En el año 1982, yo era un joven impetuoso y subestimaba un poco los riesgos. El desafío era subir un cerro por una ruta lógica y rápida: subiendo por la pared sur. En un momento, llegamos a una grieta de nieve muy dura y poco consolidada. Yo iba subiendo rápidamente y, de repente, caí. Quedé colgado boca abajo en una pendiente de 70º de hielo, con la cuerda mordiendo el filo de la grieta.

El colega que me aseguraba logró detener mi caída.
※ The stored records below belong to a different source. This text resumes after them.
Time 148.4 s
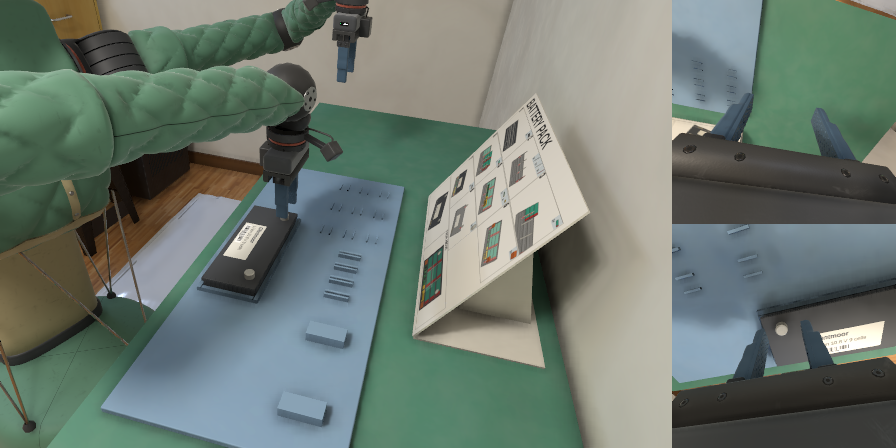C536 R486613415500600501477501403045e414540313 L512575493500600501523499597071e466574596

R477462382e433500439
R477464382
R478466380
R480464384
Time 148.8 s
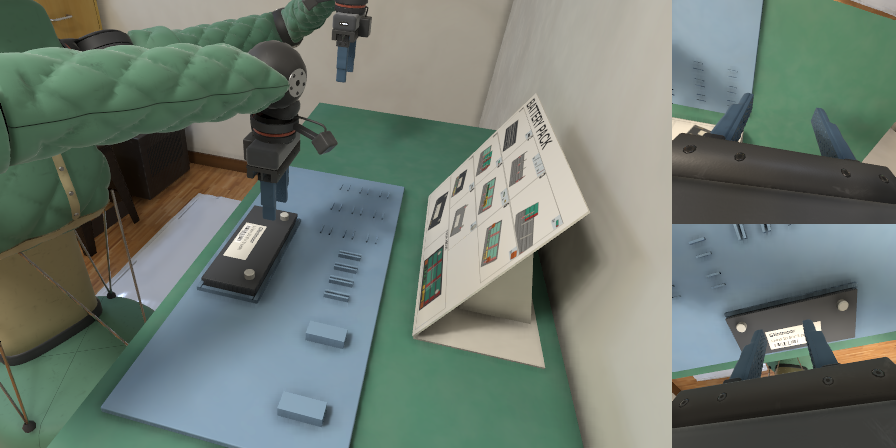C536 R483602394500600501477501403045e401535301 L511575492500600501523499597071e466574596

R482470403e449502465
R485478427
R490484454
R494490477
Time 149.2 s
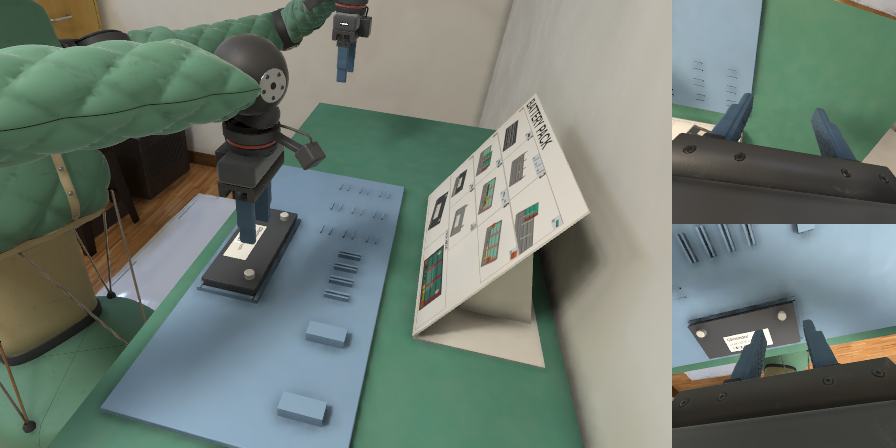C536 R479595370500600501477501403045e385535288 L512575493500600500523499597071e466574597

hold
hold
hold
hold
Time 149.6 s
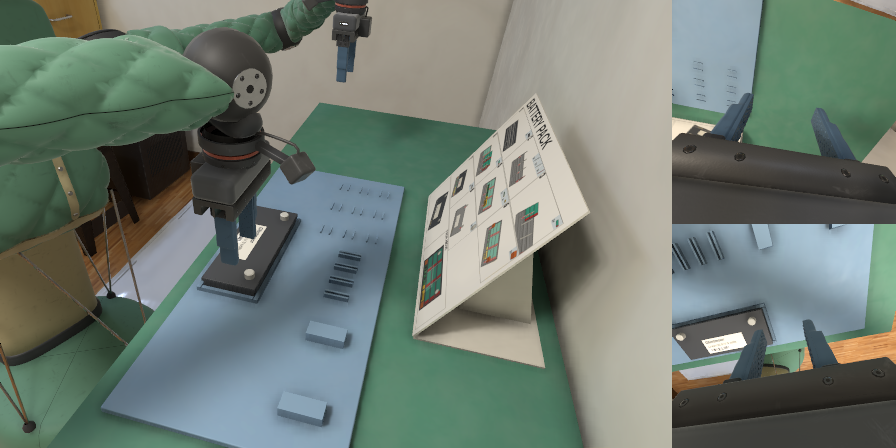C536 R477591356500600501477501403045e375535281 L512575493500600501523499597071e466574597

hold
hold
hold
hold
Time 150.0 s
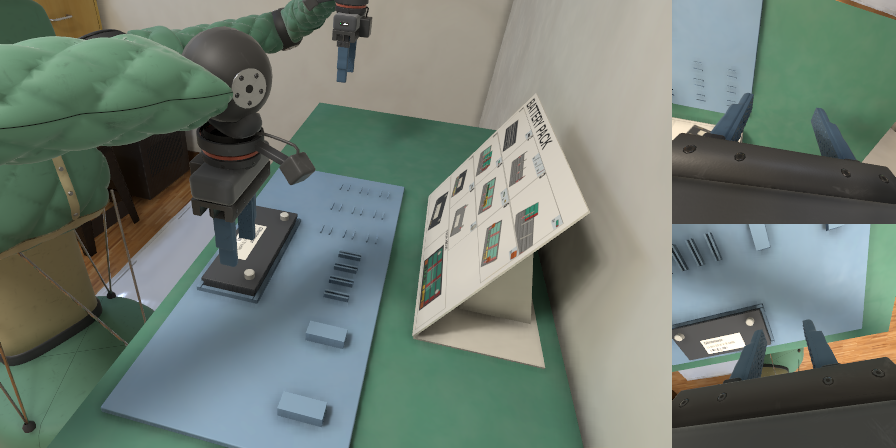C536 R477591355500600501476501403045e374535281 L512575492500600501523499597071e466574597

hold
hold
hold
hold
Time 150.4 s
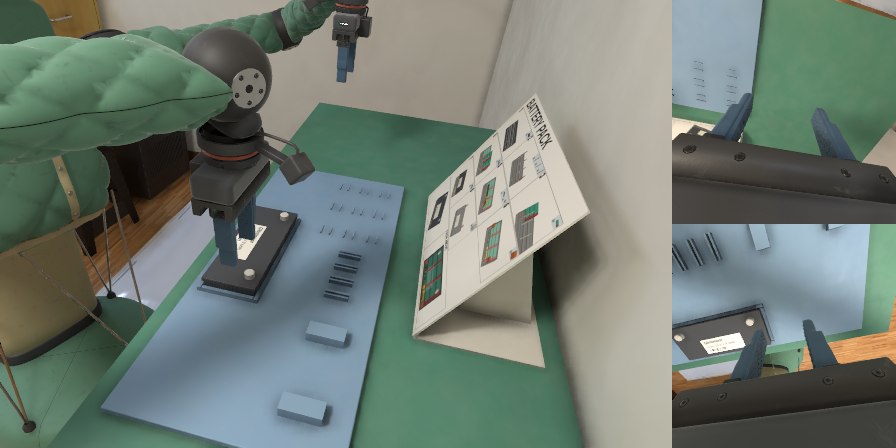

Llegué tembloroso de vuelta a la pared, y le digo “salvaste mi vida”, y me dijo tras abrazarme: «Me tiré hacia el otro lado para salvar la mía». Ahí cobra todo el sentido esa frase “calma y paciencia”.

El liderazgo del INACH y la visión de futuro

Hoy está sentado en la silla de director del INACH. ¿Pensó alguna vez en liderar esta institución?

GC: La verdad es que nunca estuvo en mis planes hasta que recibí una llamada de algunos amigos antárticos en concursos anteriores. Postulé estando cómodamente instalado en el Centro de Estudios Científicos en Valdivia, pero no quedé en esa primera instancia. Luego me fui a Santiago, al Ministerio de Obras Públicas, me jubilé, y cuando se abrió nuevamente el concurso por Alta Dirección Pública, volví a postular. Esta vez sí se dieron las cosas. Siempre estuve ligado al INACH de una u otra forma, ya sea representando a Chile en comités internacionales o colaborando, así que fue como un sueño cumplido.

Al asumir este rol, ¿cómo visualiza los desafíos que tiene la institución en términos de ciencia, logística e infraestructura?

GC: Son desafíos enormes. Somos un país pequeño con presupuestos modestos, pero con un capital humano gigante. Hemos crecido hasta ser una institución de 80 personas, y en verano sumamos unas 20 más. Nuestro principal reto es trabajar de forma conjunta. Tenemos cuatro operadores antárticos estatales (las tres ramas de las Fuerzas Armadas y el INACH), y el desafío es unirnos en pos de un objetivo común.

Un gran logro reciente es el mandato del Consejo de Política Antártica para organizar y diseñar, junto a las Fuerzas Armadas, una segunda base científica conjunta en la actual base Carvajal de la FACH. Además, tenemos el desafío de integrarnos mejor con el mundo privado (logística, navieras, aerolíneas) y renovar nuestra base principal, Escudero, en la Isla Rey Jorge. Necesitamos una infraestructura moderna, amplia y sustentable; de hecho, estamos desarrollando una planta piloto de hidrógeno verde apoyada por la Unión Europea.